Tuesday, January 15, 2019

Saturday 17 October 1998

I'm at the Polar King in Gresham, just outside of Portland. You don't have to get too far out of Portland to be “out of town.” There are little buildups of civilization by the side of the highway, but I don't know if you'd call it a town, unless you consider a strip mall a downtown. It's amazing how driving for a few minutes takes you to a cultural another world. It's all Middle-America—everywhere that's not the very urbanist urban. And in Portland it's just a few block area—you can walk it—and outside that little oasis where they're challenged to make good coffee, and the waitstaff can get away with unusual body piercings, you get to Middle-America—bad coffee, bad grammar, non-dairy creamer, TV culture. This is a great place—an old, probably post-war diner or hamburger joint, fixed up probably in the 80s—ruined, really, but time has done its job and put some personality back into it, with its forces of decay and the mellowness that comes from day in and out use. To everyone here it's just a restaurant, but to me it's an interesting artwork, one that changes with time, and even though it was once almost a (DQ or something?) (after the remodel)—now it's interesting again.

Like I was saying, back when I was trying to recover, and backpedal (does the word “backpedal” come from the bicycle world?—certainly it must not—as you can't backpedal a bicycle—with ten speeds, or whatever they are now—28 speeds—you can pedal backwards, but the gears are not engaged unless it's forward—you can't ride backwards anyway—maybe it's just “ped” as in walk—pedaling meaning walking, then, and backpedaling meaning retreating—look this up).

Places like this, as much as I like them, freak me out because they have all women working at them (unless there is a man owner present). Only women working, and all men customers. I mean, totally only 100% men in here. This is total, without exception. All women working. All men customers. I must admit, that kind of freaks me out.

As I'm leaving I see a big family with a couple of young women and one older one—so it's not absolutely true. And then I see the oddest thing of all (this place is quite busy). There's a woman leaving, paying at the register (she was here, somewhere, the same time I was)—a woman by herself! A middle-aged woman who looks neither to be a mess or all completely together. Someone who may be an alcoholic, or maybe a recovering alcoholic. Definitely not one of those scary perfect businesswomen from Mars. But someone who looks really self-sufficient, independent, I don't know, pretty together, but not too much, you know.

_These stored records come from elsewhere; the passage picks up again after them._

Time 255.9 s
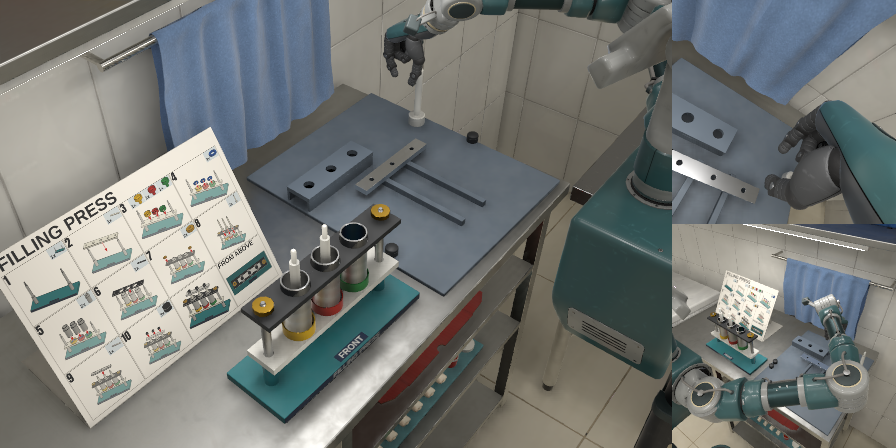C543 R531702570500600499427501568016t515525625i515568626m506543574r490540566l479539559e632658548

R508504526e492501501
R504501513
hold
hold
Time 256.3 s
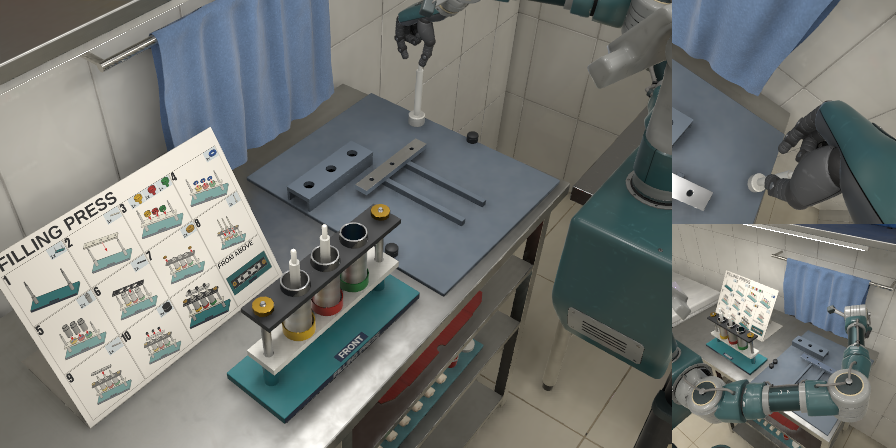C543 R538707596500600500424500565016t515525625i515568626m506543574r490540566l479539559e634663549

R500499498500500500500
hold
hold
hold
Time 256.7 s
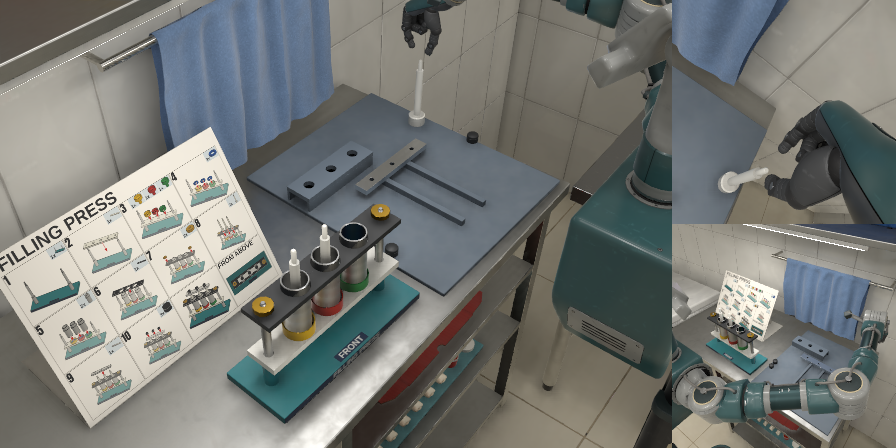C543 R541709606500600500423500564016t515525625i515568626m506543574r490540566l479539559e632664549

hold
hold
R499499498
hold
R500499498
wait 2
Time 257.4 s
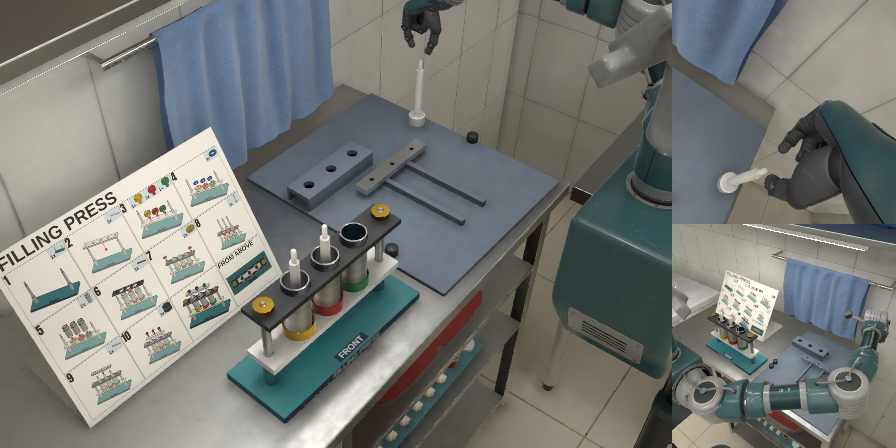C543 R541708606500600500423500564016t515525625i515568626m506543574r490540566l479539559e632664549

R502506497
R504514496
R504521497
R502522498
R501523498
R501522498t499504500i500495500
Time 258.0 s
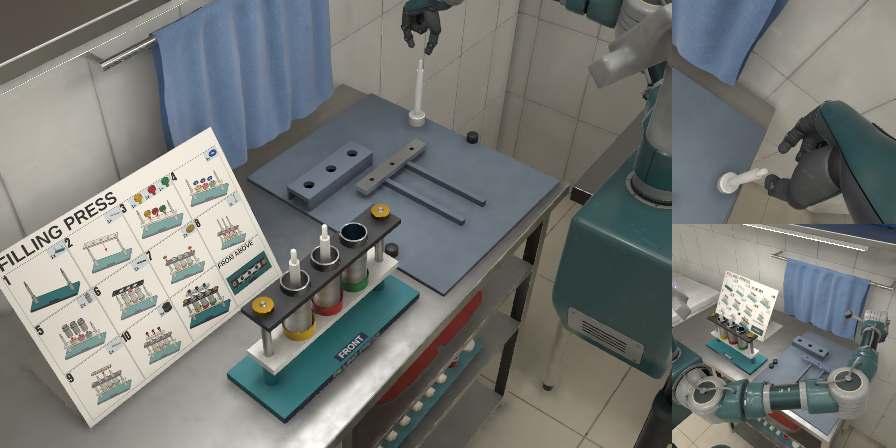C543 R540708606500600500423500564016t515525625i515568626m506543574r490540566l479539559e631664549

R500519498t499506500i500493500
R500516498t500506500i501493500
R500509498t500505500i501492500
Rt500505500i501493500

I mean, her just being here, at a place where like no women come in, for breakfast, anyway, especially by themselves—that makes her essentially—I mean she was just a human being on Planet Pod, and for that reason I would have really liked to talk to her, but until I get to the interview portion of this project (which I just made up just now) I won't be able to do anything like that—and I need some kind of journalistic credibility to do that—more than just a fake press card—I need a good reputation.